30 Haziran 2010 Çarşamba

memnun, kaygısız mıydı?

Hayattan beklentilerim var. Gerçekleşmesi için canla başla uğraştığım veya dört gözle beklediğim beklentiler. Ah şu gün de geçsin diye takvime baktırtan beklentiler. Fakat şu da var ki hayata geçirilebilmiş olmaları beni hiç bi zaman çok fazla tatmin etmedi. Bi saat önce ahhh hadi.. dediğim şeye bi saat sonra offf hadi!! diyorum ben galiba. Kendimi çok yoruyorum. En basitinden gece olsa da bi güzel uyusam dinlensem diyorum ama sonra gözlerim yorgunluktan ve sinirden önüme akana kadar saçmasapan şeylerle ilgileniyorum. Sırf o beklentimi gerçekleştirmemek için. Çabuk demoralize oluyorum. Çok çok çabuk üzülüyorum. Gözlerim çok çabuk doluyo, istemediğim yerlerde zayıf, ağlayan kız imajı çiziyorum yine istemeden. Bunlardan memnun değilim hiç. Zaten kendimden de çok memnun olduğum söylenemez.
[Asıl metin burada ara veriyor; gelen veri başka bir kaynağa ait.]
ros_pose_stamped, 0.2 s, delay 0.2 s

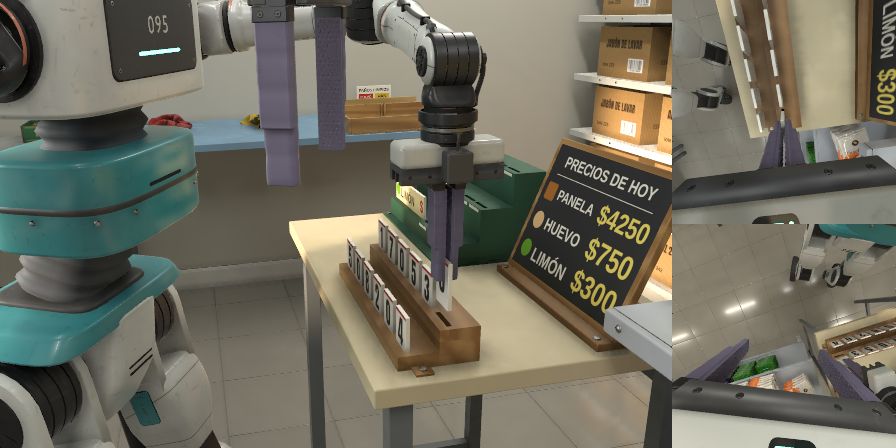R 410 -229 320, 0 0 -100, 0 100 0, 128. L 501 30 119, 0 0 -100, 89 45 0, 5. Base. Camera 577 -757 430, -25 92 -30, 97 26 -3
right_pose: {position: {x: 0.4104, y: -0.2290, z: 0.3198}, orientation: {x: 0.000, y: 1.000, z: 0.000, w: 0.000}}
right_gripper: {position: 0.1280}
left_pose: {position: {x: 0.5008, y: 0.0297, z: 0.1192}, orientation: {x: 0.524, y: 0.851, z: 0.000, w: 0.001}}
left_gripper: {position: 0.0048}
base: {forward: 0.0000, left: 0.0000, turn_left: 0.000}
Bi yerde bi yanlışlık var ama üzerime de alınmıyorum hala çok fazla, hadi bakalım...

12 Haziran 2010 Cumartesi

içsel gibi diil gibi

Az önce modayı sorguladım kıyafetlerimi toplayıp dolaba koyarken. Herkesin dönem dönem parası bittiğinde yaptığı şey yani. Niye alıyoruz bütün bunları, neler dönüyo, güzelsek güzeliz, çirkinsek çirkiniz, şu yüksek bel pantolonun buna ne kadar katkısı olabilir ki die düşündüm. Bundan yaklaşık bi 6-7 sene öncesinde annemle bi inşaatın önünden geçerken, sarı lastik çizmeli adamları görüp bunlar moda olsa mesela, her rengini yapsalar ve çoğunluğun o sezonki tarzını belirleyen bikaç mağazada satmaya başlasalar kapışılır mı sence demiştim. O da marjinal bi cevap vermiş olmak için -çünkü olmaz öle bişey demek çok düz bi bakış açısı olucaktı, hani yaparız ya öle inanmadığımız şeylere o an sırf inanmak daha güzel gözüküyo die onay veririz- olucak bence öle bişey demişti. İkimzde ihtimal vermemiştik o zaman ama bu kış buna ihtimal verenler lastik yağmur çizmelerini piyasaya akın akın sürdü, ben de en başta nefret ettim, dalga geçtim ehe ehe diye, sonra da bence çok kullanışlı ve güzeller diyip gidip aldım. Herkes aldı. İstanbul'da kimsenin ayağına su girmedi bu kış diyebilirim. Keza yüksek bel pantolonlar, etekler. Şuan dolabım beli karnıma kadar çıkan kıyafetlerle dolu, bu zamana kadar yatırım yaptığım düşük belleri alırken aklım da nerelerdeymiş diyorum. İşte böyle saçmasapan bişey. Üstelik bunu insanların zaman geçtikçe zevkleri olgunlaşır veya değişir, daha önceden burun kıvırdıkları şeylere yönelebilirler şeklinde de yorumlayamıyorum çünkü sürekli tekrar halinde bişeylere saldırıyoruz. Aynı örnek üzerinden gidersek mesela ben çocukken yüksek bel modaydı,sonra biraz büyüdüm hepimiz aşırı düşük belli kotlarla gezdik, şimdi gene başa döndük, 3-5 sene sonra gene.. Bu çok da parlak olmayan yazıyı bi yere bağlamak niyetinde diilim, sadece zaman zaman olmadık yerlerde çok fena aydınlanmalar yaşıyorum, gözümü ilerde bi noktaya sabitleyip olum dur.. çok garipmiş.. diyesim geliyo. Yadırgamak normalken kanıksamayı yadırgıyorum. Bu son cümledeki ilk üç kelimenin özne olduğunun bilincinde olarak cümleyi geri okuduğumda, tam da kendimi çok iyi ifade ettiğimi düşünürken, son bikaç günün en saçma cümlesini kurmuş oldum. Yani artık bana havada, karada ve aklımın çok da ermediği kurallarla dolu moda dünyasında ölüm yok. Çüz.